Calibration Analysis (Explanation)

Calibration answers the most important question for any forecaster: "Are my probabilities accurate?"

A perfectly calibrated predictor assigns probabilities that match actual frequencies. If you say something has a 70% chance of happening, and you make 100 such predictions, exactly 70 of them should come true.

Why Calibration Matters

Most people are poorly calibrated:

Overconfidence: Saying 90% when it's really 60%
Underconfidence: Saying 50% when it's really 80%
Extremity aversion: Avoiding 5% or 95% predictions

Poor calibration means you're systematically wrong, which bleeds money in prediction markets.

The Brier Score

The fundamental metric for probabilistic predictions:

brier_score = (1/N) * Σ(forecast - outcome)²

Where:

forecast is your probability (0 to 1)
outcome is what happened (0 for NO, 1 for YES)

Interpreting Brier Scores

Score	Interpretation
0.00	Perfect (you predicted 1.0 for all YES, 0.0 for all NO)
0.10	Excellent
0.15	Good
0.20	Fair
0.25	Random guessing (always predict 50%)
0.33	Bad (worse than random)
1.00	Perfectly wrong

Brier Decomposition

The Brier score can be broken down into three components that tell you why you're scoring the way you are:

Brier = Reliability - Resolution + Uncertainty

Reliability (Calibration Error)

How well your probabilities match actual frequencies.

reliability = Σ(n_k * (o_k - f_k)²) / N

Where:

n_k = samples in bin k
o_k = actual YES frequency in bin k
f_k = mean predicted probability in bin k

Lower is better. Zero means perfect calibration.

Resolution (Discrimination)

How much your predictions vary from the base rate. Can you distinguish likely from unlikely events?

resolution = Σ(n_k * (o_k - base_rate)²) / N

Higher is better. If you always predict the base rate, resolution is zero (no discrimination).

Uncertainty

The inherent unpredictability of the events:

uncertainty = base_rate * (1 - base_rate)

This is fixed by the data - you can't control it.

The Relationship

Brier = Reliability - Resolution + Uncertainty

To get a good Brier score:

Minimize reliability (be well-calibrated)
Maximize resolution (make confident, varying predictions)

Brier Skill Score

Compares your Brier score to a baseline (always predicting the base rate):

skill_score = 1 - (brier / climatology_brier)

Where climatology_brier = base_rate * (1 - base_rate).

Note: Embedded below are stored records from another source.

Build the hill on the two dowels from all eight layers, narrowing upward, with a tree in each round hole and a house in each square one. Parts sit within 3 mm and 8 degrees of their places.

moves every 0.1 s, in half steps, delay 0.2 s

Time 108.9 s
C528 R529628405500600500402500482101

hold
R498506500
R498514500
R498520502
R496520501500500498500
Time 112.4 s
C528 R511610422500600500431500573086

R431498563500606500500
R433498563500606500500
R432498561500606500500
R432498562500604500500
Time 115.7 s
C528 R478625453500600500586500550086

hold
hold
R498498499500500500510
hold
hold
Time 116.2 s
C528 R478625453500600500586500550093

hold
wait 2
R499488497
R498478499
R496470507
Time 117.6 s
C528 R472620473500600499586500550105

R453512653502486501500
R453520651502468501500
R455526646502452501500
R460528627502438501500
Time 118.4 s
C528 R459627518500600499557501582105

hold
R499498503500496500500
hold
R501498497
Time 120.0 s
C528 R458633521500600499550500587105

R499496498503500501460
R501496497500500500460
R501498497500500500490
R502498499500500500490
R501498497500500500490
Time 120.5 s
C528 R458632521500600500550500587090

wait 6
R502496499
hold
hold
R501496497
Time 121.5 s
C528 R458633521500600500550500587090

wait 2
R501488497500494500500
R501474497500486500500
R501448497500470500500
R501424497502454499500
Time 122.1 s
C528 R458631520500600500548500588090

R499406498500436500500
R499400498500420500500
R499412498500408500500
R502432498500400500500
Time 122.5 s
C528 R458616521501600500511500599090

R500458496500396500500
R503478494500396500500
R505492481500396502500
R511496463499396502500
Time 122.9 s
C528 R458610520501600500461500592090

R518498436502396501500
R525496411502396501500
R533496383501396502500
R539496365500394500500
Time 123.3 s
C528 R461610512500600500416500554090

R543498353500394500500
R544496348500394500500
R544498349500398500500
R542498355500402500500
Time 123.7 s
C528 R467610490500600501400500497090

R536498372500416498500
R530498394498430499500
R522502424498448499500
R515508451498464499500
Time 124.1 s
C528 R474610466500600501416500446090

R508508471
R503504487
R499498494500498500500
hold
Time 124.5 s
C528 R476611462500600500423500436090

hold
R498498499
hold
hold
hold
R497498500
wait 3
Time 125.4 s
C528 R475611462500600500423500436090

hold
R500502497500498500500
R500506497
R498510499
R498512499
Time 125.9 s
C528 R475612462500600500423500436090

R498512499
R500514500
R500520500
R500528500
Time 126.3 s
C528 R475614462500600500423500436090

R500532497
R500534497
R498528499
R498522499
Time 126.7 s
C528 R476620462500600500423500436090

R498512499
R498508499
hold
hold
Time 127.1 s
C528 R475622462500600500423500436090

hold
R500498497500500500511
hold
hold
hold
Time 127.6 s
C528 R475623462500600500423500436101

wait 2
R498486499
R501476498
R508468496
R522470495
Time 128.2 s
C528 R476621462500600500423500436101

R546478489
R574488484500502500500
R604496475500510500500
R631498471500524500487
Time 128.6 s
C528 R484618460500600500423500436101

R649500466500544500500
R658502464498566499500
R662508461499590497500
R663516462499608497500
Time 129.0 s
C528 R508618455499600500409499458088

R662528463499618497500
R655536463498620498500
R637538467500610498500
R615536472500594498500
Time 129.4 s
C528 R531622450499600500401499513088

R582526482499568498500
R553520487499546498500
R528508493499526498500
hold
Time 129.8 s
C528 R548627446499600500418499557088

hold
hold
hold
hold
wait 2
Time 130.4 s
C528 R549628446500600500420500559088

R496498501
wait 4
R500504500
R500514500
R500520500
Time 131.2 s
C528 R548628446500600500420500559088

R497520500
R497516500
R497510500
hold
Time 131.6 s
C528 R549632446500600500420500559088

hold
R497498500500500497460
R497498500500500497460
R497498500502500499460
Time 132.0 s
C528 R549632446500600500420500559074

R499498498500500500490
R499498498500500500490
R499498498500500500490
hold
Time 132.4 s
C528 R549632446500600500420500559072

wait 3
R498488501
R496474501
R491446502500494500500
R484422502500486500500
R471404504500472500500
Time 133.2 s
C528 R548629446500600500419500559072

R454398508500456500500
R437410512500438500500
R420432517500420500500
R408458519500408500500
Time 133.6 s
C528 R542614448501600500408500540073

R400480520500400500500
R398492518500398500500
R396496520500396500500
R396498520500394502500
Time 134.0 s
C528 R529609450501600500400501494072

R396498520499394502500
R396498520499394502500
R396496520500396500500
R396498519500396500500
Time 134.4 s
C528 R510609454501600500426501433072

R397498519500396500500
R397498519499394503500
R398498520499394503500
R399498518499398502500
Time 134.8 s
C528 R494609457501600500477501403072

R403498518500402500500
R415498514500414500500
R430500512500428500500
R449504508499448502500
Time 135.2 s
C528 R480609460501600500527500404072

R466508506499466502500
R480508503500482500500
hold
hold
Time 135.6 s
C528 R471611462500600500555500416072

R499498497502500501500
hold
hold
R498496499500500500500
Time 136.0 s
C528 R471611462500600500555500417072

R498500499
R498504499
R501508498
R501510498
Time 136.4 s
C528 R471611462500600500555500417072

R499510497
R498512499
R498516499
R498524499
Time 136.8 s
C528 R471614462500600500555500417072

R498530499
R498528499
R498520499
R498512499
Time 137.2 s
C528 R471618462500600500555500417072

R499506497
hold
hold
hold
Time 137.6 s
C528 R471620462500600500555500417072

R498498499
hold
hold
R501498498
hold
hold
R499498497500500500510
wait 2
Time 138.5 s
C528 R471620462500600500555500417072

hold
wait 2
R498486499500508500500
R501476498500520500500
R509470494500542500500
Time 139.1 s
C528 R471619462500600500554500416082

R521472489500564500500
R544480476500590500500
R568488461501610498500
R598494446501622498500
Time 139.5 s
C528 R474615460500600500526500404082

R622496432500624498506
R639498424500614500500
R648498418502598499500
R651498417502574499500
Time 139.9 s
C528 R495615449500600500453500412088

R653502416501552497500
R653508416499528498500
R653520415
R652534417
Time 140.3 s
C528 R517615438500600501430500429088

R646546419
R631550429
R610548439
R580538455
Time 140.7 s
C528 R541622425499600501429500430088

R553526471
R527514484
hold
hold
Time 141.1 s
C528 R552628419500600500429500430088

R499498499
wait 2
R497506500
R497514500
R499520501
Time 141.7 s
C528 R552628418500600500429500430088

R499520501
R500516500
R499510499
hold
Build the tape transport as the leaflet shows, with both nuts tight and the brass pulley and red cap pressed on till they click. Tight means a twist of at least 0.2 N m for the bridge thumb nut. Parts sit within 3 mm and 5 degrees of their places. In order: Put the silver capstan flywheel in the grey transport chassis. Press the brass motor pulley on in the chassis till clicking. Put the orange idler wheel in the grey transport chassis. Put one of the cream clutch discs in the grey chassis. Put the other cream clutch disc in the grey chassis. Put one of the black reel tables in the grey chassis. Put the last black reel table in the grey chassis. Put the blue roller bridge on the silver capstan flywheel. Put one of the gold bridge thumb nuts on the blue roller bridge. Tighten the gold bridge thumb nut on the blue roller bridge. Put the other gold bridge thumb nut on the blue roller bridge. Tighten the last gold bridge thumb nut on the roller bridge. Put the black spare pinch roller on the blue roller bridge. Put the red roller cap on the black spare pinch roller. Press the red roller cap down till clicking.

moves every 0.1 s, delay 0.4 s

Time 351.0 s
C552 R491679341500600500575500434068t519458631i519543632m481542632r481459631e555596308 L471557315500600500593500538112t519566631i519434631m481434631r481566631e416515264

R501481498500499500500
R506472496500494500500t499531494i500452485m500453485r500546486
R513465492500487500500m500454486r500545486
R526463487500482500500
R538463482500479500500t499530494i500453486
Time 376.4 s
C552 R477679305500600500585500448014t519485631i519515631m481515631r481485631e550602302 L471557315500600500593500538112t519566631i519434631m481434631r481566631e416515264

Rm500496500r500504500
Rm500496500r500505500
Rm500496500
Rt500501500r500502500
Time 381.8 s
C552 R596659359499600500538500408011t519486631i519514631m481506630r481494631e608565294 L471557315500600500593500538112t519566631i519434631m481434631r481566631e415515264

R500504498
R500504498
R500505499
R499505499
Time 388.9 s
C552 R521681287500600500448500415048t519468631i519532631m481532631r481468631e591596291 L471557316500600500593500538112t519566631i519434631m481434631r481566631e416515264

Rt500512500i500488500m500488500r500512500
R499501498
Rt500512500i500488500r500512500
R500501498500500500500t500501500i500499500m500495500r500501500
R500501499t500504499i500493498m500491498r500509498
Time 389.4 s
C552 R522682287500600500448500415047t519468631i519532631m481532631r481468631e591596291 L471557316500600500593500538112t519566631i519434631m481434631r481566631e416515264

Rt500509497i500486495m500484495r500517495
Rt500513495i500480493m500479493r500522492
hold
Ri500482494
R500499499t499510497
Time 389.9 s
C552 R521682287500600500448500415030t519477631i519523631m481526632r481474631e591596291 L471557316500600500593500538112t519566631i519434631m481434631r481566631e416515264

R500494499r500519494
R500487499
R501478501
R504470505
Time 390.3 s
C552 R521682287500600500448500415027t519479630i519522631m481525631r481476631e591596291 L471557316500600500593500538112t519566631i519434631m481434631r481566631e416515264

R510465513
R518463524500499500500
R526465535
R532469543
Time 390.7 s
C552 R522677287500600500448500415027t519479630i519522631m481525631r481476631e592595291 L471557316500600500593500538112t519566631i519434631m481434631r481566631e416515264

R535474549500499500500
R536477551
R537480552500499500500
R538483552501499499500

Skill > 0: You're better than guessing the base rate
Skill = 0: You're no better than always guessing the base rate
Skill < 0: You're worse than the baseline (ouch)

Calibration Curves

A calibration curve plots predicted probabilities vs actual frequencies:

Actual Frequency
    1.0 │                              ╱
        │                           ╱
        │                        ╱ ●
    0.5 │                     ╱ ●
        │                  ╱ ●
        │               ╱ ●
    0.0 │────●───●───╱──────────────────
        0   0.2  0.4  0.6  0.8  1.0
              Predicted Probability

The diagonal line is perfect calibration. Points above the line mean underconfidence; below means overconfidence.

CalibrationResult Data

The analyzer returns:

@dataclass
class CalibrationResult:
    brier_score: float
    brier_skill_score: float
    n_samples: int

    # Calibration curve data
    bins: NDArray              # Probability bin edges
    predicted_probs: NDArray   # Mean predicted prob per bin
    actual_freqs: NDArray      # Actual YES frequency per bin
    bin_counts: NDArray        # Samples per bin

    # Brier decomposition
    reliability: float
    resolution: float
    uncertainty: float

CLI Usage

Run calibration analysis on your historical data:

# Last 30 days
uv run kalshi analysis calibration --db data/kalshi.db --days 30

# Save results to file
uv run kalshi analysis calibration --db data/kalshi.db --days 30 --output calibration.json

What the Data Shows

The calibration analysis uses:

Price snapshots: What the market predicted at various times
Settlements: What actually happened

It bins market prices (e.g., 0-10%, 10-20%, ..., 90-100%) and compares to actual YES frequencies.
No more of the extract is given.